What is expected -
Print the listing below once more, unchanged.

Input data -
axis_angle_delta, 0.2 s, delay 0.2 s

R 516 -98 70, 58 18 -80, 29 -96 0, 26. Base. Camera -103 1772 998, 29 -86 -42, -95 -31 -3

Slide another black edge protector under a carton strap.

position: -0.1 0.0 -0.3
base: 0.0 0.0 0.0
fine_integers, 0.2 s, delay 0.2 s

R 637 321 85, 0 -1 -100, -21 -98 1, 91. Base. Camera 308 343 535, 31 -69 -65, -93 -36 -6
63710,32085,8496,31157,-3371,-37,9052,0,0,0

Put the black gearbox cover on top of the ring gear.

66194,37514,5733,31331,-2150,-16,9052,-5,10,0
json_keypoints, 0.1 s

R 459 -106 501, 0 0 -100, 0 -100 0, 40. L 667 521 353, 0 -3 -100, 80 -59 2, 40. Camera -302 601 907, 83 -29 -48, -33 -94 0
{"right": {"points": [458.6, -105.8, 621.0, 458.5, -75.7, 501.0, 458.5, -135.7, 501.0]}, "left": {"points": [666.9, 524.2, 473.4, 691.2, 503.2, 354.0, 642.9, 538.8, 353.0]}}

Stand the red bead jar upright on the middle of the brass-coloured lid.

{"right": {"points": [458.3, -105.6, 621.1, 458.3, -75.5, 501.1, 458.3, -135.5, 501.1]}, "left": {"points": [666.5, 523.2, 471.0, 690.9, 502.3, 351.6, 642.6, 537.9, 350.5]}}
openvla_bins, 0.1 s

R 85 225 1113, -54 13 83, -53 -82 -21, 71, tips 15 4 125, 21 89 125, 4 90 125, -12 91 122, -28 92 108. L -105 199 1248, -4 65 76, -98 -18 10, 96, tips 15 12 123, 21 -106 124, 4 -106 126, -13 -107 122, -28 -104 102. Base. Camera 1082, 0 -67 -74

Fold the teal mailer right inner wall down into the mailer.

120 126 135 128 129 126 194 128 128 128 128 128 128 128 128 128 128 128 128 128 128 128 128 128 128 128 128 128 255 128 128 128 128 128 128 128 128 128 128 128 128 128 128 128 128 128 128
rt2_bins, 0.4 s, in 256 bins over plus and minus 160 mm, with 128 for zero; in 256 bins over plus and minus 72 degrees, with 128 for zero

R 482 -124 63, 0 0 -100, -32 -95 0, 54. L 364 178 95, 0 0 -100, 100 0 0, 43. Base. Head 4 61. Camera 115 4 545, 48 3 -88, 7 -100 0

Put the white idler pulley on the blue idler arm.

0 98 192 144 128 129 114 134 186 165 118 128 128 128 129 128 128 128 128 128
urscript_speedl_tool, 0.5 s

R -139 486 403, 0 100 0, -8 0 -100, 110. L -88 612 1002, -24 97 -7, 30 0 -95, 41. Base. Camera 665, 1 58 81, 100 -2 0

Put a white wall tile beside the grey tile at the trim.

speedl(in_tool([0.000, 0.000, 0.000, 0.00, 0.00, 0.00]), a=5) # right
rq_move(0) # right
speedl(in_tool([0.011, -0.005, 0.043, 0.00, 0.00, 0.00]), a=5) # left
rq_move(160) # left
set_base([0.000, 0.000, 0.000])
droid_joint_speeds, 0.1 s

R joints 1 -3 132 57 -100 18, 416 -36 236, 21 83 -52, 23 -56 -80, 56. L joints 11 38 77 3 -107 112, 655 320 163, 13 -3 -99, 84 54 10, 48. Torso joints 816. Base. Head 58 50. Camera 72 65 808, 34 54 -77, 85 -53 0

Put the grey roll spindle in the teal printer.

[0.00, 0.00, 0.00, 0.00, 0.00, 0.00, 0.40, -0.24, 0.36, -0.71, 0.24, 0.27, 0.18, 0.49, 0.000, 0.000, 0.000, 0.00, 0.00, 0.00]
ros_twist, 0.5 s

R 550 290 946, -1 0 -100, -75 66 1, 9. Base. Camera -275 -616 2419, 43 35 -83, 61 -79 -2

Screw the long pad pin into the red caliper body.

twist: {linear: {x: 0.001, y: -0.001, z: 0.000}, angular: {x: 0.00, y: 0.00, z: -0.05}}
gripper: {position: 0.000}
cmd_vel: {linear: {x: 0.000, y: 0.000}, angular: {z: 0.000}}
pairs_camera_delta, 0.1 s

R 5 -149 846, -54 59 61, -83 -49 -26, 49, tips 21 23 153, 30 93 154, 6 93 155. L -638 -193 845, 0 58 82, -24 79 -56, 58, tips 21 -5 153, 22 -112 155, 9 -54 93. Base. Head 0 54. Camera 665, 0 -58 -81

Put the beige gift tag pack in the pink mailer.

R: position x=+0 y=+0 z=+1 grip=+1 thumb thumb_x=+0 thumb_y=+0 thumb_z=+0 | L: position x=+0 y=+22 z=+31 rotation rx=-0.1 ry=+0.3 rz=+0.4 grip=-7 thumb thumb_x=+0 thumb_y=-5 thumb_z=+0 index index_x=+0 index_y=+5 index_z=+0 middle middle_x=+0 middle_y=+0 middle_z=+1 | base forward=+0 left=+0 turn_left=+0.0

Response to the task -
axis_angle_delta, 0.2 s, delay 0.2 s

R 516 -98 70, 58 18 -80, 29 -96 0, 26. Base. Camera -103 1772 998, 29 -86 -42, -95 -31 -3

Slide another black edge protector under a carton strap.

position: -0.1 0.0 -0.3
base: 0.0 0.0 0.0
fine_integers, 0.2 s, delay 0.2 s

R 637 321 85, 0 -1 -100, -21 -98 1, 91. Base. Camera 308 343 535, 31 -69 -65, -93 -36 -6
63710,32085,8496,31157,-3371,-37,9052,0,0,0

Put the black gearbox cover on top of the ring gear.

66194,37514,5733,31331,-2150,-16,9052,-5,10,0
json_keypoints, 0.1 s

R 459 -106 501, 0 0 -100, 0 -100 0, 40. L 667 521 353, 0 -3 -100, 80 -59 2, 40. Camera -302 601 907, 83 -29 -48, -33 -94 0
{"right": {"points": [458.6, -105.8, 621.0, 458.5, -75.7, 501.0, 458.5, -135.7, 501.0]}, "left": {"points": [666.9, 524.2, 473.4, 691.2, 503.2, 354.0, 642.9, 538.8, 353.0]}}

Stand the red bead jar upright on the middle of the brass-coloured lid.

{"right": {"points": [458.3, -105.6, 621.1, 458.3, -75.5, 501.1, 458.3, -135.5, 501.1]}, "left": {"points": [666.5, 523.2, 471.0, 690.9, 502.3, 351.6, 642.6, 537.9, 350.5]}}
openvla_bins, 0.1 s

R 85 225 1113, -54 13 83, -53 -82 -21, 71, tips 15 4 125, 21 89 125, 4 90 125, -12 91 122, -28 92 108. L -105 199 1248, -4 65 76, -98 -18 10, 96, tips 15 12 123, 21 -106 124, 4 -106 126, -13 -107 122, -28 -104 102. Base. Camera 1082, 0 -67 -74

Fold the teal mailer right inner wall down into the mailer.

120 126 135 128 129 126 194 128 128 128 128 128 128 128 128 128 128 128 128 128 128 128 128 128 128 128 128 128 255 128 128 128 128 128 128 128 128 128 128 128 128 128 128 128 128 128 128
rt2_bins, 0.4 s, in 256 bins over plus and minus 160 mm, with 128 for zero; in 256 bins over plus and minus 72 degrees, with 128 for zero

R 482 -124 63, 0 0 -100, -32 -95 0, 54. L 364 178 95, 0 0 -100, 100 0 0, 43. Base. Head 4 61. Camera 115 4 545, 48 3 -88, 7 -100 0

Put the white idler pulley on the blue idler arm.

0 98 192 144 128 129 114 134 186 165 118 128 128 128 129 128 128 128 128 128
urscript_speedl_tool, 0.5 s

R -139 486 403, 0 100 0, -8 0 -100, 110. L -88 612 1002, -24 97 -7, 30 0 -95, 41. Base. Camera 665, 1 58 81, 100 -2 0

Put a white wall tile beside the grey tile at the trim.

speedl(in_tool([0.000, 0.000, 0.000, 0.00, 0.00, 0.00]), a=5) # right
rq_move(0) # right
speedl(in_tool([0.011, -0.005, 0.043, 0.00, 0.00, 0.00]), a=5) # left
rq_move(160) # left
set_base([0.000, 0.000, 0.000])
droid_joint_speeds, 0.1 s

R joints 1 -3 132 57 -100 18, 416 -36 236, 21 83 -52, 23 -56 -80, 56. L joints 11 38 77 3 -107 112, 655 320 163, 13 -3 -99, 84 54 10, 48. Torso joints 816. Base. Head 58 50. Camera 72 65 808, 34 54 -77, 85 -53 0

Put the grey roll spindle in the teal printer.

[0.00, 0.00, 0.00, 0.00, 0.00, 0.00, 0.40, -0.24, 0.36, -0.71, 0.24, 0.27, 0.18, 0.49, 0.000, 0.000, 0.000, 0.00, 0.00, 0.00]
ros_twist, 0.5 s

R 550 290 946, -1 0 -100, -75 66 1, 9. Base. Camera -275 -616 2419, 43 35 -83, 61 -79 -2

Screw the long pad pin into the red caliper body.

twist: {linear: {x: 0.001, y: -0.001, z: 0.000}, angular: {x: 0.00, y: 0.00, z: -0.05}}
gripper: {position: 0.000}
cmd_vel: {linear: {x: 0.000, y: 0.000}, angular: {z: 0.000}}
pairs_camera_delta, 0.1 s

R 5 -149 846, -54 59 61, -83 -49 -26, 49, tips 21 23 153, 30 93 154, 6 93 155. L -638 -193 845, 0 58 82, -24 79 -56, 58, tips 21 -5 153, 22 -112 155, 9 -54 93. Base. Head 0 54. Camera 665, 0 -58 -81

Put the beige gift tag pack in the pink mailer.

R: position x=+0 y=+0 z=+1 grip=+1 thumb thumb_x=+0 thumb_y=+0 thumb_z=+0 | L: position x=+0 y=+22 z=+31 rotation rx=-0.1 ry=+0.3 rz=+0.4 grip=-7 thumb thumb_x=+0 thumb_y=-5 thumb_z=+0 index index_x=+0 index_y=+5 index_z=+0 middle middle_x=+0 middle_y=+0 middle_z=+1 | base forward=+0 left=+0 turn_left=+0.0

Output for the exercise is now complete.